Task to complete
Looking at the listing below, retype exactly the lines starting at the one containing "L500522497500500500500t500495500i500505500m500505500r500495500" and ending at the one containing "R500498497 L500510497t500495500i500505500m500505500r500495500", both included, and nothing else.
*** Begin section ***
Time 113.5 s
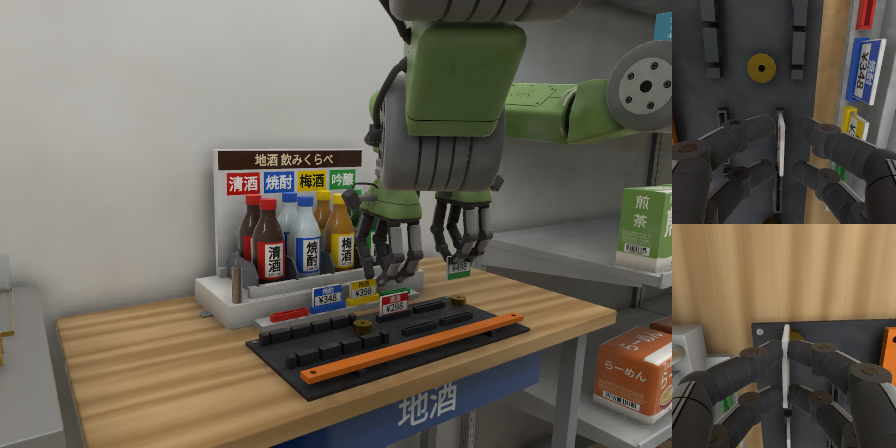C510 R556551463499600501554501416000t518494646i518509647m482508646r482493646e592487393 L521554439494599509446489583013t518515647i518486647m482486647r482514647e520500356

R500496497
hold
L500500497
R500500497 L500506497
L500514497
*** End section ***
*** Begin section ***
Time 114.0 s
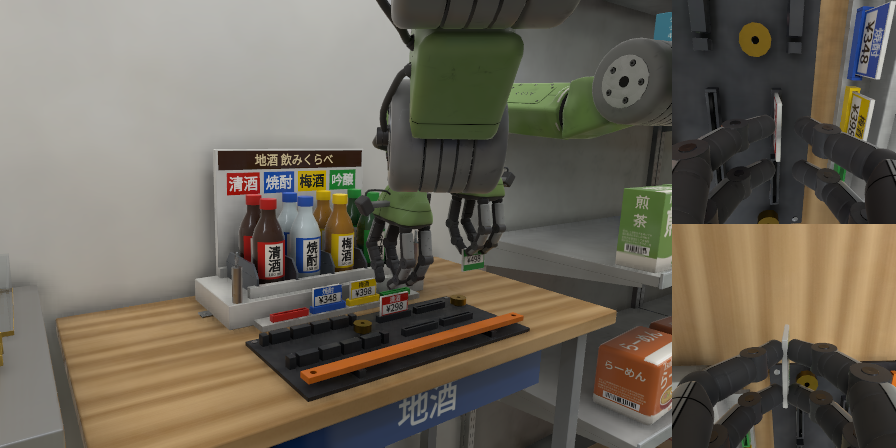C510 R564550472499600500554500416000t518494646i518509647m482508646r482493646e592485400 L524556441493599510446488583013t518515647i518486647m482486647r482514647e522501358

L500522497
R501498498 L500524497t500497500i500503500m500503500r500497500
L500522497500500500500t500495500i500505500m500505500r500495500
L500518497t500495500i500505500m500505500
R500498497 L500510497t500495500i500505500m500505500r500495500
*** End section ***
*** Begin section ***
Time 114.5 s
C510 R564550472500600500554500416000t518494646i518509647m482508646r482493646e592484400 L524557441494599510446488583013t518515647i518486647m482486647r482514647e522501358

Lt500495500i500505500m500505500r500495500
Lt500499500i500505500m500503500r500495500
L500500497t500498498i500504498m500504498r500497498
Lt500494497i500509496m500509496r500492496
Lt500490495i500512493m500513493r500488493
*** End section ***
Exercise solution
L500522497500500500500t500495500i500505500m500505500r500495500
L500518497t500495500i500505500m500505500
R500498497 L500510497t500495500i500505500m500505500r500495500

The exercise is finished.